A leoa Leona, que matou o jovem Gerson de Melo Machado, conhecido como “Vaqueirinho”, após ele invadir seu recinto no Parque Arruda Câmara (Bica), em João Pessoa (PB), no domingo (30), voltou à jaula nesta quinta-feira (4). O zoológico afirmou que o animal está recuperado do estresse provocado pelo ataque.
O retorno ao recinto foi divulgado pelo próprio parque nas redes sociais. Segundo a publicação, Leona entrou devagar, observou o ambiente e foi acolhida pela equipe que acompanha sua readaptação. “Todo o processo segue com cuidado e tranquilidade”, informou o zoológico.
Estresse controlado e comportamento natural
A bióloga Marília Maia, responsável pelo cuidado da leoa, afirmou que o estado do animal é considerado muito positivo.
“Ela está muito bem. Ao longo desses dias, vimos uma evolução muito positiva: comportamentos naturais, boa interação e nenhuma reação negativa, mesmo na presença de outras pessoas”, explicou. De acordo com ela, a reintrodução à jaula continuará sendo monitorada.
Leona estava afastada do público desde o ataque e havia demonstrado estresse elevado após o episódio. Ainda assim, respondeu aos comandos dos tratadores e foi contida sem necessidade de tranquilizantes. Veterinários, biólogos e zootecnistas seguem acompanhando o processo.
Como ocorreu o ataque
A invasão aconteceu na manhã de domingo, enquanto o parque estava aberto à visitação. Gerson escalou uma parede de mais de 6 metros, ultrapassou grades de segurança e usou uma árvore como apoio para entrar na área onde Leona vive.
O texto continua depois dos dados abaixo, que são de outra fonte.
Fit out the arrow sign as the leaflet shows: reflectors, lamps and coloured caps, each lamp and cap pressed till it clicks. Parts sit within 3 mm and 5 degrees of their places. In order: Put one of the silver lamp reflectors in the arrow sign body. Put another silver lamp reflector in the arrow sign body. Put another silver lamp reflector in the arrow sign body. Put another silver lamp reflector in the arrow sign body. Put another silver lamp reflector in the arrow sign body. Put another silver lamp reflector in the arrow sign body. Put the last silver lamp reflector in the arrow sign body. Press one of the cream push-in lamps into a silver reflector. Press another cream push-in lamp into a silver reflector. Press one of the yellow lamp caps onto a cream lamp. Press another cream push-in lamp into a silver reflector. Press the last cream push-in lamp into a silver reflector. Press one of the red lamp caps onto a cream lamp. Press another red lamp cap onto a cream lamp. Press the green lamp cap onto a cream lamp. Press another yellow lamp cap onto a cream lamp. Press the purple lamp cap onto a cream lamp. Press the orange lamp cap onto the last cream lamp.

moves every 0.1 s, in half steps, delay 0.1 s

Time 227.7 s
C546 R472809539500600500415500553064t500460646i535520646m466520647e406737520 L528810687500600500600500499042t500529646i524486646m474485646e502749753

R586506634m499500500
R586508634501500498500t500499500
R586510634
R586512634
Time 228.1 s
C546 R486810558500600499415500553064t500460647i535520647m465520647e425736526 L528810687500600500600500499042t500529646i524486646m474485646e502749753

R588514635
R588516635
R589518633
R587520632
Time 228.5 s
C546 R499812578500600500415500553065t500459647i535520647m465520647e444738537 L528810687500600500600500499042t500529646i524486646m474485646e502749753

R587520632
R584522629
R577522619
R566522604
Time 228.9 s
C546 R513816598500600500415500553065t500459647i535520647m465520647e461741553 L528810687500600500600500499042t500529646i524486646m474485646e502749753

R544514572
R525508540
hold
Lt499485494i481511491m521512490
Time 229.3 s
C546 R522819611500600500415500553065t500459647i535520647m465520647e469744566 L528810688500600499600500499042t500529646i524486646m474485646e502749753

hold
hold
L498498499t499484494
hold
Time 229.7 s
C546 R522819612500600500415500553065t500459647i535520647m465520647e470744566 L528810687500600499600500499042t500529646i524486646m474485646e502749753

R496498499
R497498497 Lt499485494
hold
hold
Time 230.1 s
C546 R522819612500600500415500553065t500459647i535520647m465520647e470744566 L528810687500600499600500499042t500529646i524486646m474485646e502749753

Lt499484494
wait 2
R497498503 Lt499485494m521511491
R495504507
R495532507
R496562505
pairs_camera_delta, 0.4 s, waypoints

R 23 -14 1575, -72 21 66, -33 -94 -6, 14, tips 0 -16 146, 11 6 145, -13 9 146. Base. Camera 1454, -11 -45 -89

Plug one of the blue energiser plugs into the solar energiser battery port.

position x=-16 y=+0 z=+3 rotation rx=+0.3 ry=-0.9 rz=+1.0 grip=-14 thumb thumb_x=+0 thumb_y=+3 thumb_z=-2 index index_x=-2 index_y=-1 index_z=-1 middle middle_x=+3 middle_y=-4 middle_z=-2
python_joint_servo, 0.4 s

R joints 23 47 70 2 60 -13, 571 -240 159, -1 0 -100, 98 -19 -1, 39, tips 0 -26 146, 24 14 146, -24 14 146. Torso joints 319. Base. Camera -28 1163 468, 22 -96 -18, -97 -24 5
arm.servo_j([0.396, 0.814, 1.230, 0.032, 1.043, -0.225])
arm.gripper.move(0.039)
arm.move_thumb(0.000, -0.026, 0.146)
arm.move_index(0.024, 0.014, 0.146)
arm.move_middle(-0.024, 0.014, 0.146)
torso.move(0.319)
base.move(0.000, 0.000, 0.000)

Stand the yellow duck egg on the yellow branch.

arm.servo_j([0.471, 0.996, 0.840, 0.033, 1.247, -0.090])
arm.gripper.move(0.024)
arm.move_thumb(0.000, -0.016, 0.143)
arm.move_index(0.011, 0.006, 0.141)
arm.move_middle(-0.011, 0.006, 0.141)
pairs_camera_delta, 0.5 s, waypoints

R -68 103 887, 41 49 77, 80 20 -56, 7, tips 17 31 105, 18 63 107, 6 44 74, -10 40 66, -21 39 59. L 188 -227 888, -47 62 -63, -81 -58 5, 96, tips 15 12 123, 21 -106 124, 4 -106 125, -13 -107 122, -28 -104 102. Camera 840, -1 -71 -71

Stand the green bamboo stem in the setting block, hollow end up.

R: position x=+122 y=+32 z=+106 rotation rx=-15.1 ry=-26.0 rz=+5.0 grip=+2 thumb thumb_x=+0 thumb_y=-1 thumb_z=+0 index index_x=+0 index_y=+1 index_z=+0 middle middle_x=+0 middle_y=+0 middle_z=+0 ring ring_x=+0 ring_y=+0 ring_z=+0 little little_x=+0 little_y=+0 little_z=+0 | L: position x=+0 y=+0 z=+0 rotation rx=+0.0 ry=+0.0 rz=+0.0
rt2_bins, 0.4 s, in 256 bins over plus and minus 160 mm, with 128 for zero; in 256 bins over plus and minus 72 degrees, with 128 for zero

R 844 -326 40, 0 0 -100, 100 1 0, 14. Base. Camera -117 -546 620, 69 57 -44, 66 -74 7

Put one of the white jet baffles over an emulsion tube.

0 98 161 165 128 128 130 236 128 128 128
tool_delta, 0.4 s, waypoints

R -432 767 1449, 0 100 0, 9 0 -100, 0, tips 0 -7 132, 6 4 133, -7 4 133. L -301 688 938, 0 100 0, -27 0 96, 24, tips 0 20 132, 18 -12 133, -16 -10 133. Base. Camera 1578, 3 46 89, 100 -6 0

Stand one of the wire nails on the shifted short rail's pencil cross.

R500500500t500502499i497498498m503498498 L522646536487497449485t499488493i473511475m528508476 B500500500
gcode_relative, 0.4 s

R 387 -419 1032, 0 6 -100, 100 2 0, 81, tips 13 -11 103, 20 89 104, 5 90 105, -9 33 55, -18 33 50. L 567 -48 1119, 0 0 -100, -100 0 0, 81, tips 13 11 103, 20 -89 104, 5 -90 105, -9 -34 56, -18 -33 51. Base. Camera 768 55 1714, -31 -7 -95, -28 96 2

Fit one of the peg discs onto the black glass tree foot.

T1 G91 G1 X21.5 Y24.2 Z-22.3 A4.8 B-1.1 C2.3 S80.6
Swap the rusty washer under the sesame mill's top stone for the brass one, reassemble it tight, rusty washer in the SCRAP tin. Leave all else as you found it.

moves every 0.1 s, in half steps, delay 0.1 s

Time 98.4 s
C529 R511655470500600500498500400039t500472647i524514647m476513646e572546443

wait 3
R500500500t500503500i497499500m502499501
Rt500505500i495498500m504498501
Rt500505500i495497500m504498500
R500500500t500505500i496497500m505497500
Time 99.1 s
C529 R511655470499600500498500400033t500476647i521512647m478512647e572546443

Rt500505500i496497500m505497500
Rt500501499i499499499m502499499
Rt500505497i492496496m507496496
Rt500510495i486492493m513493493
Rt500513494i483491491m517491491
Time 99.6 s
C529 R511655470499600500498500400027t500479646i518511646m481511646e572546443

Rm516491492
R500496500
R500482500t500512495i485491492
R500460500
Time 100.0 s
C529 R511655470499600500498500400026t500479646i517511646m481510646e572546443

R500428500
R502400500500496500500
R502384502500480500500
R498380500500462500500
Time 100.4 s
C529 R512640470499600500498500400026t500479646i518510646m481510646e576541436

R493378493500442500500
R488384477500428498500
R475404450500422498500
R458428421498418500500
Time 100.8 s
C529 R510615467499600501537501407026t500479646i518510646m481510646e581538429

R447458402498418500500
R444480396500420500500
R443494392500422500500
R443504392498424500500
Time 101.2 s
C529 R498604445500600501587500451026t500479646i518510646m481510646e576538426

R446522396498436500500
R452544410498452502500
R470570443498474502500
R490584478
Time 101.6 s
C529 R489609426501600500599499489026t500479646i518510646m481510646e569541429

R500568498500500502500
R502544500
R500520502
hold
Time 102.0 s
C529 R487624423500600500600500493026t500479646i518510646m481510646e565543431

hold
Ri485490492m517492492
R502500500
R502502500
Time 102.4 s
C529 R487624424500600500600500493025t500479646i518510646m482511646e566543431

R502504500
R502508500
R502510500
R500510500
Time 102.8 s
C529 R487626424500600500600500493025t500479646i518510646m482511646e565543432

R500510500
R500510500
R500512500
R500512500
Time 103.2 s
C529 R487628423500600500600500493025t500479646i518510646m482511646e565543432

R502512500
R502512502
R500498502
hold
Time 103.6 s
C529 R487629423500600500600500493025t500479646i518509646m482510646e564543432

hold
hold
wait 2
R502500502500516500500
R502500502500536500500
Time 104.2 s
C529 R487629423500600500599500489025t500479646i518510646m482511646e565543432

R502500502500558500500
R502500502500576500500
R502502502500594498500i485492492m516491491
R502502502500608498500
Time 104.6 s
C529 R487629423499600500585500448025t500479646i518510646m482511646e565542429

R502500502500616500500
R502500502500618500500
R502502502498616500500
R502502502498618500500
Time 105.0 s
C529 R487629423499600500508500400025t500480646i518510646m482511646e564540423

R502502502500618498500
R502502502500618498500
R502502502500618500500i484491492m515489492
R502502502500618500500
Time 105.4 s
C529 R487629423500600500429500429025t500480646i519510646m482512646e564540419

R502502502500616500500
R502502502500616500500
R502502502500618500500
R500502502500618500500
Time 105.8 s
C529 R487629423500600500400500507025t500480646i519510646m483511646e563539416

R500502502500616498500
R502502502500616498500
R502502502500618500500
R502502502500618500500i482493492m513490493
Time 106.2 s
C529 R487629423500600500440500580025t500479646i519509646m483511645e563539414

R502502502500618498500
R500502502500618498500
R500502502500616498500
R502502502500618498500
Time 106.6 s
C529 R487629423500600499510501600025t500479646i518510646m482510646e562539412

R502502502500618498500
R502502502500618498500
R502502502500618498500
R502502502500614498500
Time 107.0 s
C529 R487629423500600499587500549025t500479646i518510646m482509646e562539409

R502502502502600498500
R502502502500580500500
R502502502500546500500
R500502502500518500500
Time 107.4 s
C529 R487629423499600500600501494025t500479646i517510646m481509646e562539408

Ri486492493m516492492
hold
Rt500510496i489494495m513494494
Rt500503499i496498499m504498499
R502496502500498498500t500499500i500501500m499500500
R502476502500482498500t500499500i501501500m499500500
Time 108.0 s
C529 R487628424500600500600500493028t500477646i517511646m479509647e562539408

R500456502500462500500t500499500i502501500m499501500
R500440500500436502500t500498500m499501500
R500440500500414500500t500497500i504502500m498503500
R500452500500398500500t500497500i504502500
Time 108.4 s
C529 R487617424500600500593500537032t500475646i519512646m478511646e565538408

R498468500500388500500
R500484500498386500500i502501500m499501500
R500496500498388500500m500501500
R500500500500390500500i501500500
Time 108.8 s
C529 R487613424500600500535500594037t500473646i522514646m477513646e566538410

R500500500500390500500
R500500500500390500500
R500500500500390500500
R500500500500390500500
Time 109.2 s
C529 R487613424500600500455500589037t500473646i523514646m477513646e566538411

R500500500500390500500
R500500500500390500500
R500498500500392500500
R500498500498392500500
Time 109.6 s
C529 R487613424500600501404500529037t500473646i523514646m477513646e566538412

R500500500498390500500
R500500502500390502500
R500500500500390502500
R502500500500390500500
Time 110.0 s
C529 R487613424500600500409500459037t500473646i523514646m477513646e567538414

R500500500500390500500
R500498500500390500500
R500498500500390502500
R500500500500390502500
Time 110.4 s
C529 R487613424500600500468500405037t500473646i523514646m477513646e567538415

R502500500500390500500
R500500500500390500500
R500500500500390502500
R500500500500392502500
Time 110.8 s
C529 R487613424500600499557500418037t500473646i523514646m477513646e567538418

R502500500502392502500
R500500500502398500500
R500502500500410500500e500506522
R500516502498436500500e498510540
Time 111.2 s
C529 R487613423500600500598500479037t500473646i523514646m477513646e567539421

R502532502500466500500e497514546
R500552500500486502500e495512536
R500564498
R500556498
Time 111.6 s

O momento foi filmado por visitantes. Segundo o Instituto de Polícia Científica da Paraíba (IPC), Gerson morreu por choque hemorrágico provocado por ferimentos perfurantes e contundentes no pescoço. A prefeitura informou que o jovem tinha transtornos mentais e lamentou o ocorrido.
Histórico da leoa e investigação
Nascida em 2006 no próprio zoológico, Leona é filha dos leões Darah e Sadam e sempre viveu no local. Ela já conviveu com outro leão, que morreu meses depois, e desde então permanece sozinha no recinto. Há três anos, outra leoa chegou a ser transferida para a Bica, mas não houve integração.
Após o ataque, o parque foi fechado ao público e segue com atividades suspensas. A Prefeitura de João Pessoa abriu uma investigação para identificar falhas e reforçar protocolos de segurança. O Conselho Regional de Medicina Veterinária da Paraíba (CRMV-PB) também pediu esclarecimentos e anunciou a criação de uma comissão técnica para avaliar as condições do zoológico.